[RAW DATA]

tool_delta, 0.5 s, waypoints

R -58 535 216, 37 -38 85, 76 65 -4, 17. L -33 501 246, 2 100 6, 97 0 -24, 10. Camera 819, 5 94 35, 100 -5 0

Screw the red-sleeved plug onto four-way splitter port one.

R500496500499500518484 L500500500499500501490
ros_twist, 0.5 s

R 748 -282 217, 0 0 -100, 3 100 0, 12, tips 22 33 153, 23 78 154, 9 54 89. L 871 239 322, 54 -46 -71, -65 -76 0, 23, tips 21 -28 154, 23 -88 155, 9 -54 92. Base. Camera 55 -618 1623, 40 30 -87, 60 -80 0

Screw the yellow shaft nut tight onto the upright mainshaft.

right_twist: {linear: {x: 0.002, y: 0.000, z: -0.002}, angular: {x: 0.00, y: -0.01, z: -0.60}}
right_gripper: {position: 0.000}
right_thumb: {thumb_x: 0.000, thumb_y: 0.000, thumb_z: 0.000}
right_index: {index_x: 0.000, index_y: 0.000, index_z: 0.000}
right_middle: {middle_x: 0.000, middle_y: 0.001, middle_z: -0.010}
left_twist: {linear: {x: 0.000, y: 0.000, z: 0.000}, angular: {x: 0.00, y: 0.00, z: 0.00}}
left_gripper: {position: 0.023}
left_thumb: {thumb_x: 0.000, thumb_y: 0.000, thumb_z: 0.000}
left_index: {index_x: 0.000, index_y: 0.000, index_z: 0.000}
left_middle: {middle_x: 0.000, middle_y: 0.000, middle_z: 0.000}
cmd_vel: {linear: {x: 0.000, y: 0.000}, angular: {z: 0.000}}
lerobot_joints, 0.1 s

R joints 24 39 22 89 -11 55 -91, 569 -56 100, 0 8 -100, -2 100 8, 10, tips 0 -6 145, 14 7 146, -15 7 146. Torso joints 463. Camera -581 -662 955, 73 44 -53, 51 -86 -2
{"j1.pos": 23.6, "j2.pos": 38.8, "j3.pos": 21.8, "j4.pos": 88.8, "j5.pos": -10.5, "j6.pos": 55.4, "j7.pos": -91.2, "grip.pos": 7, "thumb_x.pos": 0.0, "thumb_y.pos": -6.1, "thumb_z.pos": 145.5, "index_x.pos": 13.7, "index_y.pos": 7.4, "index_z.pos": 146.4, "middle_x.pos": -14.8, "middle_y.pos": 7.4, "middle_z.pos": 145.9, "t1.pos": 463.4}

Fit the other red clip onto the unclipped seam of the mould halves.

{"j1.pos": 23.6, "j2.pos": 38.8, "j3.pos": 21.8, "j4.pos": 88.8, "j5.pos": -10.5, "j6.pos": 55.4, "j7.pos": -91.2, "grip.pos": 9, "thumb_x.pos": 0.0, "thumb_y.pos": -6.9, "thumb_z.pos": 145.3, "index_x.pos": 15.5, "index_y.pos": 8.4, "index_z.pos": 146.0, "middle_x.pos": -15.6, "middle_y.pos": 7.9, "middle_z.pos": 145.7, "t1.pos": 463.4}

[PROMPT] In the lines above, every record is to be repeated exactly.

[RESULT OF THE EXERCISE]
tool_delta, 0.5 s, waypoints

R -58 535 216, 37 -38 85, 76 65 -4, 17. L -33 501 246, 2 100 6, 97 0 -24, 10. Camera 819, 5 94 35, 100 -5 0

Screw the red-sleeved plug onto four-way splitter port one.

R500496500499500518484 L500500500499500501490
ros_twist, 0.5 s

R 748 -282 217, 0 0 -100, 3 100 0, 12, tips 22 33 153, 23 78 154, 9 54 89. L 871 239 322, 54 -46 -71, -65 -76 0, 23, tips 21 -28 154, 23 -88 155, 9 -54 92. Base. Camera 55 -618 1623, 40 30 -87, 60 -80 0

Screw the yellow shaft nut tight onto the upright mainshaft.

right_twist: {linear: {x: 0.002, y: 0.000, z: -0.002}, angular: {x: 0.00, y: -0.01, z: -0.60}}
right_gripper: {position: 0.000}
right_thumb: {thumb_x: 0.000, thumb_y: 0.000, thumb_z: 0.000}
right_index: {index_x: 0.000, index_y: 0.000, index_z: 0.000}
right_middle: {middle_x: 0.000, middle_y: 0.001, middle_z: -0.010}
left_twist: {linear: {x: 0.000, y: 0.000, z: 0.000}, angular: {x: 0.00, y: 0.00, z: 0.00}}
left_gripper: {position: 0.023}
left_thumb: {thumb_x: 0.000, thumb_y: 0.000, thumb_z: 0.000}
left_index: {index_x: 0.000, index_y: 0.000, index_z: 0.000}
left_middle: {middle_x: 0.000, middle_y: 0.000, middle_z: 0.000}
cmd_vel: {linear: {x: 0.000, y: 0.000}, angular: {z: 0.000}}
lerobot_joints, 0.1 s

R joints 24 39 22 89 -11 55 -91, 569 -56 100, 0 8 -100, -2 100 8, 10, tips 0 -6 145, 14 7 146, -15 7 146. Torso joints 463. Camera -581 -662 955, 73 44 -53, 51 -86 -2
{"j1.pos": 23.6, "j2.pos": 38.8, "j3.pos": 21.8, "j4.pos": 88.8, "j5.pos": -10.5, "j6.pos": 55.4, "j7.pos": -91.2, "grip.pos": 7, "thumb_x.pos": 0.0, "thumb_y.pos": -6.1, "thumb_z.pos": 145.5, "index_x.pos": 13.7, "index_y.pos": 7.4, "index_z.pos": 146.4, "middle_x.pos": -14.8, "middle_y.pos": 7.4, "middle_z.pos": 145.9, "t1.pos": 463.4}

Fit the other red clip onto the unclipped seam of the mould halves.

{"j1.pos": 23.6, "j2.pos": 38.8, "j3.pos": 21.8, "j4.pos": 88.8, "j5.pos": -10.5, "j6.pos": 55.4, "j7.pos": -91.2, "grip.pos": 9, "thumb_x.pos": 0.0, "thumb_y.pos": -6.9, "thumb_z.pos": 145.3, "index_x.pos": 15.5, "index_y.pos": 8.4, "index_z.pos": 146.0, "middle_x.pos": -15.6, "middle_y.pos": 7.9, "middle_z.pos": 145.7, "t1.pos": 463.4}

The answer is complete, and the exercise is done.